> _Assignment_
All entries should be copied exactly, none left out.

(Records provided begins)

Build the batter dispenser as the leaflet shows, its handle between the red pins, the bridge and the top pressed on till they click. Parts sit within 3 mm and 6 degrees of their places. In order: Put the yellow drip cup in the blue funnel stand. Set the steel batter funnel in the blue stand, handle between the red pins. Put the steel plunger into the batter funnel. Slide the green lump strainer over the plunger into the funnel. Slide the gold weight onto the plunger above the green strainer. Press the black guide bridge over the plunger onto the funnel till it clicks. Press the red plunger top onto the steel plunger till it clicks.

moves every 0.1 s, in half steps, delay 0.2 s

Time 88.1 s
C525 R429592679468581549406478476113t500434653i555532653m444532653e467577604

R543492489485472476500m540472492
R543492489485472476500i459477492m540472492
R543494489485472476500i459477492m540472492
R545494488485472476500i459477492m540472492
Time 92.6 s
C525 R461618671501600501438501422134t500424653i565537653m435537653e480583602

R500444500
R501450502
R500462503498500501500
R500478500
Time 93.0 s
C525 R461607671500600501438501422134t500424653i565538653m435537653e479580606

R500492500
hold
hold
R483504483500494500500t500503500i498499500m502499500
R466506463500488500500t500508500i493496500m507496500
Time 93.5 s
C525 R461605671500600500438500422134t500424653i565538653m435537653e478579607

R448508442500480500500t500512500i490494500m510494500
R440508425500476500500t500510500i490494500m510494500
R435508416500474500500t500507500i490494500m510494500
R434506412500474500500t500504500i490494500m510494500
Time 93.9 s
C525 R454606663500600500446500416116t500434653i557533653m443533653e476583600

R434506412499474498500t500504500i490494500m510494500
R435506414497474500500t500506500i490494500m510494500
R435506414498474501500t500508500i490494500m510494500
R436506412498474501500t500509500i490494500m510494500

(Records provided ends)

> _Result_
Build the batter dispenser as the leaflet shows, its handle between the red pins, the bridge and the top pressed on till they click. Parts sit within 3 mm and 6 degrees of their places. In order: Put the yellow drip cup in the blue funnel stand. Set the steel batter funnel in the blue stand, handle between the red pins. Put the steel plunger into the batter funnel. Slide the green lump strainer over the plunger into the funnel. Slide the gold weight onto the plunger above the green strainer. Press the black guide bridge over the plunger onto the funnel till it clicks. Press the red plunger top onto the steel plunger till it clicks.

moves every 0.1 s, in half steps, delay 0.2 s

Time 88.1 s
C525 R429592679468581549406478476113t500434653i555532653m444532653e467577604

R543492489485472476500m540472492
R543492489485472476500i459477492m540472492
R543494489485472476500i459477492m540472492
R545494488485472476500i459477492m540472492
Time 92.6 s
C525 R461618671501600501438501422134t500424653i565537653m435537653e480583602

R500444500
R501450502
R500462503498500501500
R500478500
Time 93.0 s
C525 R461607671500600501438501422134t500424653i565538653m435537653e479580606

R500492500
hold
hold
R483504483500494500500t500503500i498499500m502499500
R466506463500488500500t500508500i493496500m507496500
Time 93.5 s
C525 R461605671500600500438500422134t500424653i565538653m435537653e478579607

R448508442500480500500t500512500i490494500m510494500
R440508425500476500500t500510500i490494500m510494500
R435508416500474500500t500507500i490494500m510494500
R434506412500474500500t500504500i490494500m510494500
Time 93.9 s
C525 R454606663500600500446500416116t500434653i557533653m443533653e476583600

R434506412499474498500t500504500i490494500m510494500
R435506414497474500500t500506500i490494500m510494500
R435506414498474501500t500508500i490494500m510494500
R436506412498474501500t500509500i490494500m510494500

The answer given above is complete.